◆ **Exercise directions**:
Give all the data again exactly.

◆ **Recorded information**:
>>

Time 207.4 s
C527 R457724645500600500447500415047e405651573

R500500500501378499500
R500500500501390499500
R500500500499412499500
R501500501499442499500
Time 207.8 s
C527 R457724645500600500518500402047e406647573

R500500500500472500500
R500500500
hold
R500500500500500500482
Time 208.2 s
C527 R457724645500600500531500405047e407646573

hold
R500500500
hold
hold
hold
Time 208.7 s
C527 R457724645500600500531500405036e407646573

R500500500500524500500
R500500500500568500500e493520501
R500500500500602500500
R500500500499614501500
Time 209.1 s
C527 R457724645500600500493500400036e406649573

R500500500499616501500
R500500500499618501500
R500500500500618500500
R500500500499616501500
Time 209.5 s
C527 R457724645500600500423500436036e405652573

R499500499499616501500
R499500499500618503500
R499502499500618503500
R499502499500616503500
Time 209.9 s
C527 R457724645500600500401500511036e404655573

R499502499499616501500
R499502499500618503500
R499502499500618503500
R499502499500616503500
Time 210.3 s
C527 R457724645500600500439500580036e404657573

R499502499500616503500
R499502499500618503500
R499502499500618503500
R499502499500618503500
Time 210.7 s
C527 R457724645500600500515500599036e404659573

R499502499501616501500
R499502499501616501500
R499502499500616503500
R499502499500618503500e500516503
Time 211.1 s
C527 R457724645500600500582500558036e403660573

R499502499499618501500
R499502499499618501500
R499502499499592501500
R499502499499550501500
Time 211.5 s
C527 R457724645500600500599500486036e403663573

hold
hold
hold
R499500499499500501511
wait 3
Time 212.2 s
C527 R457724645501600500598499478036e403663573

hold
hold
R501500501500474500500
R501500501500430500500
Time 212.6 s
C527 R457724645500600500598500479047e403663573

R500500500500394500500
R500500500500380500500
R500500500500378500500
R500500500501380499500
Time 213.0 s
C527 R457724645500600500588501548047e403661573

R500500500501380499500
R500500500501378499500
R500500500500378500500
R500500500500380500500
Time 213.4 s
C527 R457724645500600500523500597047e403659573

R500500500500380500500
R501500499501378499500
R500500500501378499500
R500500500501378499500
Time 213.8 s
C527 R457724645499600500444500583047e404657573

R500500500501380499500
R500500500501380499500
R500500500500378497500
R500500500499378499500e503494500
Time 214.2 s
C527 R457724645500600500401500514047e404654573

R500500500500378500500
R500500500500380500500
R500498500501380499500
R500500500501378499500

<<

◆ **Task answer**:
Time 207.4 s
C527 R457724645500600500447500415047e405651573

R500500500501378499500
R500500500501390499500
R500500500499412499500
R501500501499442499500
Time 207.8 s
C527 R457724645500600500518500402047e406647573

R500500500500472500500
R500500500
hold
R500500500500500500482
Time 208.2 s
C527 R457724645500600500531500405047e407646573

hold
R500500500
hold
hold
hold
Time 208.7 s
C527 R457724645500600500531500405036e407646573

R500500500500524500500
R500500500500568500500e493520501
R500500500500602500500
R500500500499614501500
Time 209.1 s
C527 R457724645500600500493500400036e406649573

R500500500499616501500
R500500500499618501500
R500500500500618500500
R500500500499616501500
Time 209.5 s
C527 R457724645500600500423500436036e405652573

R499500499499616501500
R499500499500618503500
R499502499500618503500
R499502499500616503500
Time 209.9 s
C527 R457724645500600500401500511036e404655573

R499502499499616501500
R499502499500618503500
R499502499500618503500
R499502499500616503500
Time 210.3 s
C527 R457724645500600500439500580036e404657573

R499502499500616503500
R499502499500618503500
R499502499500618503500
R499502499500618503500
Time 210.7 s
C527 R457724645500600500515500599036e404659573

R499502499501616501500
R499502499501616501500
R499502499500616503500
R499502499500618503500e500516503
Time 211.1 s
C527 R457724645500600500582500558036e403660573

R499502499499618501500
R499502499499618501500
R499502499499592501500
R499502499499550501500
Time 211.5 s
C527 R457724645500600500599500486036e403663573

hold
hold
hold
R499500499499500501511
wait 3
Time 212.2 s
C527 R457724645501600500598499478036e403663573

hold
hold
R501500501500474500500
R501500501500430500500
Time 212.6 s
C527 R457724645500600500598500479047e403663573

R500500500500394500500
R500500500500380500500
R500500500500378500500
R500500500501380499500
Time 213.0 s
C527 R457724645500600500588501548047e403661573

R500500500501380499500
R500500500501378499500
R500500500500378500500
R500500500500380500500
Time 213.4 s
C527 R457724645500600500523500597047e403659573

R500500500500380500500
R501500499501378499500
R500500500501378499500
R500500500501378499500
Time 213.8 s
C527 R457724645499600500444500583047e404657573

R500500500501380499500
R500500500501380499500
R500500500500378497500
R500500500499378499500e503494500
Time 214.2 s
C527 R457724645500600500401500514047e404654573

R500500500500378500500
R500500500500380500500
R500498500501380499500
R500500500501378499500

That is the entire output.